Would the Corporate Insolvency Resolution Process (CIRP) of Amtek Auto finally see the light of the day after the Supreme Court’s chastised all the concerned parties for delaying the closure of the process for time immemorial?
The Supreme Court in a recent order on 1 December 2021 has directed “all the concerned parties to the approved resolution plan and/or connected with implementation of the approved resolution plan including IMC (implementation and Monitoring Committee) to complete the implementation of the approved resolution plan, within a period of four weeks from today, without fail”.
Amtek Auto’s CIRP started way back in 2017, but it has not seen any closure even after four years – despite approval of two resolution plans by two resolution applicants. The CIRP of Amtek Auto, it seems, has been jinxed, and it has to be seen if this time around the insolvency process finally ends in a resolution.

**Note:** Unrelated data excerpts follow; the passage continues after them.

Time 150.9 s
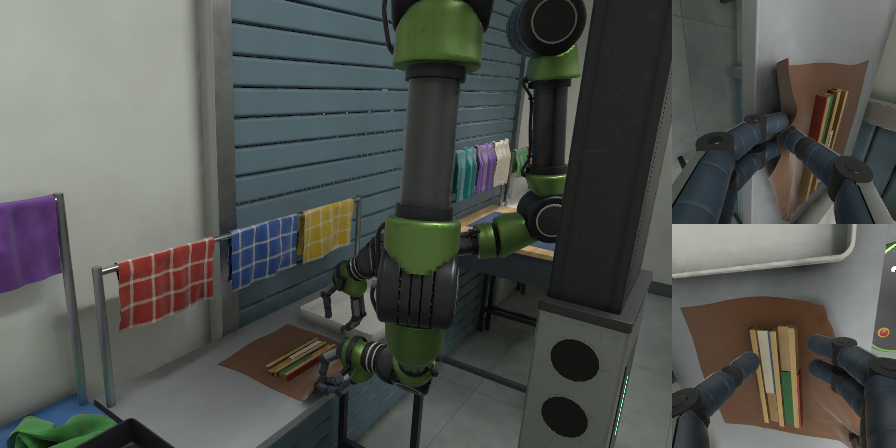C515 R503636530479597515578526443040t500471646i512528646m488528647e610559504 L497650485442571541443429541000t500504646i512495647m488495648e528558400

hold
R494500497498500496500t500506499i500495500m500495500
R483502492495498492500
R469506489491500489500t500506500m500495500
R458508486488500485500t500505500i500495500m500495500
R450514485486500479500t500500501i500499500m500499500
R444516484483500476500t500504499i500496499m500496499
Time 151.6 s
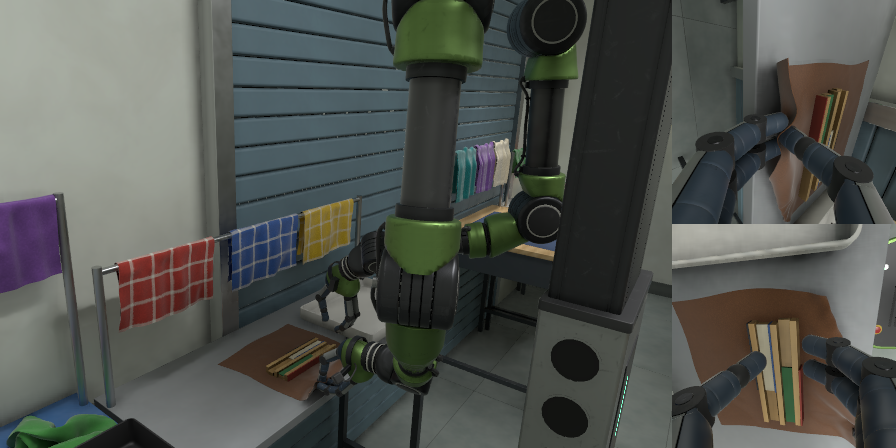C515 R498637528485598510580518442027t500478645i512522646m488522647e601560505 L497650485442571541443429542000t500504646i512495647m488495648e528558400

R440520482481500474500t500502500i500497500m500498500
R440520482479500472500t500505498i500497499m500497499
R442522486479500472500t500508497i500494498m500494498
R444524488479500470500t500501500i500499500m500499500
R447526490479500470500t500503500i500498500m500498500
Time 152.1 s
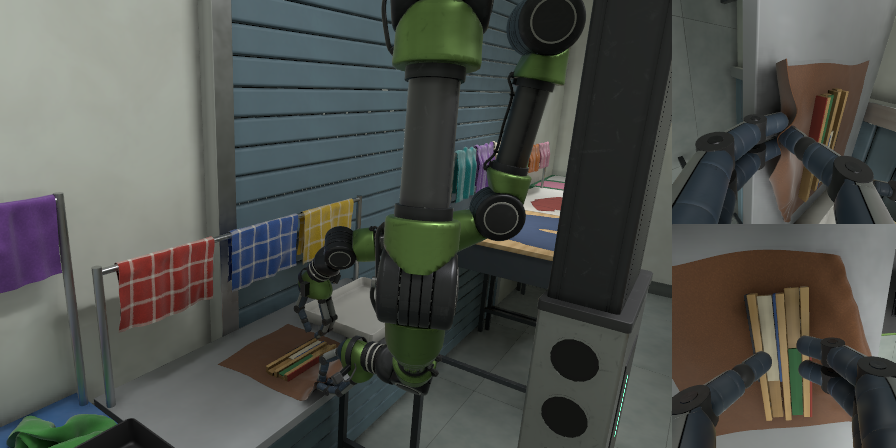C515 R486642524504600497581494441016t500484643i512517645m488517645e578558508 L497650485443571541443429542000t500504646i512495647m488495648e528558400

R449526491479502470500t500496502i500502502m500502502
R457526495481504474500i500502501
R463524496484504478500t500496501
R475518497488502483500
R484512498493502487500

The Supreme Court in its recent order has further directed: “It goes without saying that on implementation of the approved resolution plan and even as per the approved resolution plan, an amount of Rs. 500 crores now deposited by DVI-successful resolution applicant be transferred to the respective lenders/financial creditors as per the approved resolution plan and/or as mutually agreed.”
It ended its order with an stern warning: “Any lapse on the part of any of the parties in implementing the approved resolution plan with the time stipulated hereinabove shall be viewed very seriously.”
The story thus far
The corporate insolvency resolution process was initiated against Amtek Auto Limited on 24 September 2017. A resolution professional was appointed. An advertisement was published by the resolution professional inviting prospective resolution applicants to submit a Resolution Plan by 31 August 2017. The Resolution Plans submitted by Deccan Value Investor (DVI) and Liberty House Group Private Limited were considered by the Committee of Creditors (CoC).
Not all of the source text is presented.